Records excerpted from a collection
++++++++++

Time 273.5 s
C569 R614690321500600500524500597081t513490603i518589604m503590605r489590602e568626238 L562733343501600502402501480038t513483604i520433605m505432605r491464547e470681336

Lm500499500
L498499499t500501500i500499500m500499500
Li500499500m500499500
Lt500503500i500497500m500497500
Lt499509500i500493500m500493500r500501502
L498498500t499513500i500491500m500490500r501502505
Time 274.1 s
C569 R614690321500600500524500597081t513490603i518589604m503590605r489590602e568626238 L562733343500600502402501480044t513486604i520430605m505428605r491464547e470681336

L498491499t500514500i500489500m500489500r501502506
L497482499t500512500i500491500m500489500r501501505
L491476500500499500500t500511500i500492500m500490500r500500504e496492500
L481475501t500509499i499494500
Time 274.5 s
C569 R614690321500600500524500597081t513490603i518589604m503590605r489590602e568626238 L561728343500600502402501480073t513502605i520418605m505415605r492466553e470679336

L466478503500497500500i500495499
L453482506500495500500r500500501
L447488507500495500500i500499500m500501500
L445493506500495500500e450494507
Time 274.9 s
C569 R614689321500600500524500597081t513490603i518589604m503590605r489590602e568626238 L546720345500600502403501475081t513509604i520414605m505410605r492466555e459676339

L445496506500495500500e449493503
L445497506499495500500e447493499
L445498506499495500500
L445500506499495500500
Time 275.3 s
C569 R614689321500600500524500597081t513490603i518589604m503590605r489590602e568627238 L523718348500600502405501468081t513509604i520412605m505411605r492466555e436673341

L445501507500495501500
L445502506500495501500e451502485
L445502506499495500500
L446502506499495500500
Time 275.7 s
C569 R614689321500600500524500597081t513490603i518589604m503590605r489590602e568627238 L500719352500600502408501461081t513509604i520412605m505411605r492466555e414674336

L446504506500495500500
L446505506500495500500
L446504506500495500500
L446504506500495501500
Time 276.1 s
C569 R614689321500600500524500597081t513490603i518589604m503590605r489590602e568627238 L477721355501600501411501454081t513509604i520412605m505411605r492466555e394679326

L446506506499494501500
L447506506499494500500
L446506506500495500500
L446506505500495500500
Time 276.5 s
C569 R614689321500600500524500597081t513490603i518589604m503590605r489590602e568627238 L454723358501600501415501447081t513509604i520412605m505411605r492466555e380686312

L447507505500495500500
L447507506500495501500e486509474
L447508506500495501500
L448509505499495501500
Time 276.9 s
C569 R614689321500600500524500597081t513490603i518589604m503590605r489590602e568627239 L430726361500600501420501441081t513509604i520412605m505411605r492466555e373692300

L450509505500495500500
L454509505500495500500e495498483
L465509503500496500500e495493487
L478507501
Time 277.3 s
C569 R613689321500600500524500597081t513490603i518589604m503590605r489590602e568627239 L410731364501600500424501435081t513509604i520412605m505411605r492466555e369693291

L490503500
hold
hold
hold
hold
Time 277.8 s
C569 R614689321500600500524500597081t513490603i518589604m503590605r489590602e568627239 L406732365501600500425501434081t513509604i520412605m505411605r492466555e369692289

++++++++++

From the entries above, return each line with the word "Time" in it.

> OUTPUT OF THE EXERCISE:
Time 273.5 s
Time 274.1 s
Time 274.5 s
Time 274.9 s
Time 275.3 s
Time 275.7 s
Time 276.1 s
Time 276.5 s
Time 276.9 s
Time 277.3 s
Time 277.8 s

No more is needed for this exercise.